Neurosurgery Department, West China Hospital, Sichuan University, Chengdu, China.
Machine Intelligence Laboratory, College of Computer Science, Sichuan University, Chengdu, China.
J Med Internet Res. 2023 Dec 15;25:e44119. doi: 10.2196/44119.
Convolutional neural networks (CNNs) have produced state-of-the-art results in meningioma segmentation on magnetic resonance imaging (MRI). However, images obtained from different institutions, protocols, or scanners may show significant domain shift, leading to performance degradation and challenging model deployment in real clinical scenarios.
This research aims to investigate the realistic performance of a well-trained meningioma segmentation model when deployed across different health care centers and verify the methods to enhance its generalization.

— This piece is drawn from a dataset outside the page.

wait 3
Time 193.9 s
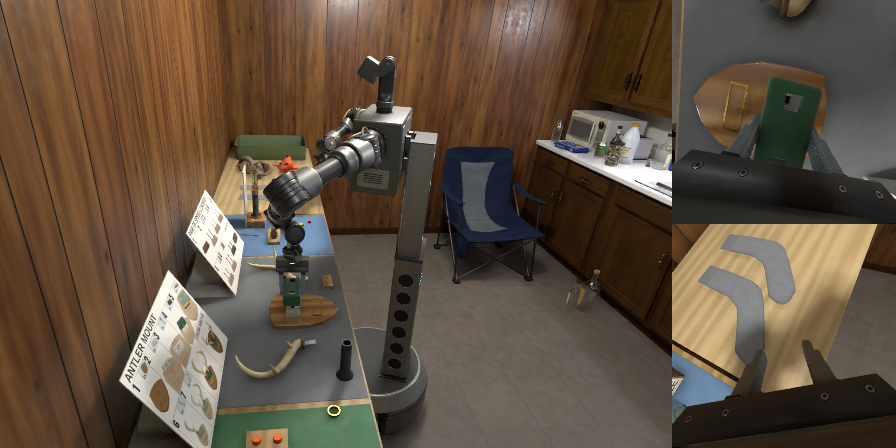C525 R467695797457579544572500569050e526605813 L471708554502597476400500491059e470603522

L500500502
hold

This study was performed in four centers. A total of 606 patients with 606 MRIs were enrolled between January 2015 and December 2021. Manual segmentations, determined through consensus readings by neuroradiologists, were used as the ground truth mask. The model was previously trained using a standard supervised CNN called Deeplab V3+ and was deployed and tested separately in four health care centers. To determine the appropriate approach to mitigating the observed performance degradation, two methods were used: unsupervised domain adaptation and supervised retraining.
The trained model showed a state-of-the-art performance in tumor segmentation in two health care institutions, with a Dice ratio of 0.887 (SD 0.108, 95% CI 0.903-0.925) in center A and a Dice ratio of 0.874 (SD 0.800, 95% CI 0.854-0.894) in center B. Whereas in the other health care institutions, the performance declined, with Dice ratios of 0.631 (SD 0.157, 95% CI 0.556-0.707) in center C and 0.649 (SD 0.187, 95% CI 0.566-0.732) in center D, as they obtained the MRI using different scanning protocols. The unsupervised domain adaptation showed a significant improvement in performance scores, with Dice ratios of 0.842 (SD 0.073, 95% CI 0.820-0.864) in center C and 0.855 (SD 0.097, 95% CI 0.826-0.886) in center D. Nonetheless, it did not overperform the supervised retraining, which achieved Dice ratios of 0.899 (SD 0.026, 95% CI 0.889-0.906) in center C and 0.886 (SD 0.046, 95% CI 0.870-0.903) in center D.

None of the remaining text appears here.